I thought it might be interesting to try writing this one as a psalm. Not sure how successful it is, but it's good to try new things! I borrowed the opening line from Psalm 15 (King James Version because I wanted the richness of the older language) to get me started. Yes, I realise the Psalms translated into English lose a lot from the original, but there it is.


Lamenting Psalm

Lord, who shall abide in thy tabernacle? who shall dwell in thy holy hill?
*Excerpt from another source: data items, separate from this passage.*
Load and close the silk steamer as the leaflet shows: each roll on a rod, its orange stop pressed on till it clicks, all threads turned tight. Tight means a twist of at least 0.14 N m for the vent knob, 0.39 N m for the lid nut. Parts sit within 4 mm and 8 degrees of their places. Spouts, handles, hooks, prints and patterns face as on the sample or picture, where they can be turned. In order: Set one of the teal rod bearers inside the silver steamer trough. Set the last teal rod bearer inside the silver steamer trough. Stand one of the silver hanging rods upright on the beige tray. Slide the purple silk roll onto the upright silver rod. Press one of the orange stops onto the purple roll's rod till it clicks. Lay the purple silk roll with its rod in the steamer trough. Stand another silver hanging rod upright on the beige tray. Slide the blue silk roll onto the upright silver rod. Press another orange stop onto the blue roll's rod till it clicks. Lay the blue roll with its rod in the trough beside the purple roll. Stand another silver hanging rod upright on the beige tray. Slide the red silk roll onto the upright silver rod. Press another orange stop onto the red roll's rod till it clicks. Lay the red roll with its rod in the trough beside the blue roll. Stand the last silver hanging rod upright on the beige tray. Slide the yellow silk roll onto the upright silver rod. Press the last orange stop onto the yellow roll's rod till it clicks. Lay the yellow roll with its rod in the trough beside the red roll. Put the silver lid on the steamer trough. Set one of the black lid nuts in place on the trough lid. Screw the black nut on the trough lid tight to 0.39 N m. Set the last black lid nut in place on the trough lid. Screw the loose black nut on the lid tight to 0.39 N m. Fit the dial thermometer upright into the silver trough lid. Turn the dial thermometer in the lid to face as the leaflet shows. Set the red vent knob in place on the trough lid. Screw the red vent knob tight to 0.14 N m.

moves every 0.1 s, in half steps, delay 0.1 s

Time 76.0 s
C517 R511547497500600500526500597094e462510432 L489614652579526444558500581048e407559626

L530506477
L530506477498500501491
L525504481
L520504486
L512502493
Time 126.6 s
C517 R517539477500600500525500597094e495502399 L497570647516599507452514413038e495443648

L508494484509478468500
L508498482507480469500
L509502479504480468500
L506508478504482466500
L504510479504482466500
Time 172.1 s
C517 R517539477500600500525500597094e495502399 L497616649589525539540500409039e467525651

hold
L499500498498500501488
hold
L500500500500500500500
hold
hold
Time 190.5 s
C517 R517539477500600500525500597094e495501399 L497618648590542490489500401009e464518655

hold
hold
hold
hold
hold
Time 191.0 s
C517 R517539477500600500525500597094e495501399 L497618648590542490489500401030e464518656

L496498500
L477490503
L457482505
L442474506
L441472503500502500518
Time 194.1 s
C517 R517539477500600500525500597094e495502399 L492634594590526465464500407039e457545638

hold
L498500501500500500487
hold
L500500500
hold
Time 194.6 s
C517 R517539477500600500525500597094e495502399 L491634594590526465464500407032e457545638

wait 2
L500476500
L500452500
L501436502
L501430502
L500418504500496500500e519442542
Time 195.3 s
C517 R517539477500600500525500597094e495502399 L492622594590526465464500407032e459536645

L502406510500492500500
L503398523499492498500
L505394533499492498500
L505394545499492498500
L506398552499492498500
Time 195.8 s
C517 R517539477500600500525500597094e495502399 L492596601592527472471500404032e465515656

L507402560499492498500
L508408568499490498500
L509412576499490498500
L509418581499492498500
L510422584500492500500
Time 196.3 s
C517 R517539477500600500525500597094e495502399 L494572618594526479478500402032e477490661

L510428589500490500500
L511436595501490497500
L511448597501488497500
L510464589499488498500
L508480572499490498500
now that we have been brought low by thy judgement

carried away by our enemies, to vanish like seed in the wind

crying out for thee who we had abandoned

folding our tents under strange stars

I will sing unto thee, Lord, here in my exile.


Have mercy on us, for we faint with desire for thee

we will not trust in chariots or in the strength of our arms

we will make no more the graven idol and deliver unto it the blood of the calf

we will trust only in thee, Oh Lord, if thou shouldst restore us to Jerusalem

Oh Lord, who called Abram from Ur and led thy prophet Moses through the surge of the sea

we are worn thin by our groaning

poured as bitter water from a broken vessel on the sands

deliver us from darkness and the torment of this place

protect us from the lions that roar at night and leave us trembling

the beasts that would eat our flesh and drink of our blood

save us from the grave


and from the oblivion of forgetting thee and thy works

our fathers trusted in thee, and thou delivered them from evil

casting down their enemies at their feet

so we could proclaim, Oh Lord, thy greatness in all the earth

Why, Oh Lord, dost thou hide thyself from us?

why has thou forsaken us to trouble and woe?

How long, oh Lord, will Reuben weep?

How long will the women wail for Simeon in their chains?

Lord, we who dwell now amongst strangers in strange lands

we who voyage wide across thy vast and teeming firmament

we who will forget that we were thine, Oh Lord of Heaven

we who will vanish like dropped ink in a pool of still water

Lord, we say thy name and bow our heads

thou has brought us into the dust and dust we will remain

no one can keep alive his own soul, if thou dost not will it so

thou art the King of Glory, and our mouths shall say it so

until our children forget Jerusalem

until our children forget thy holy name.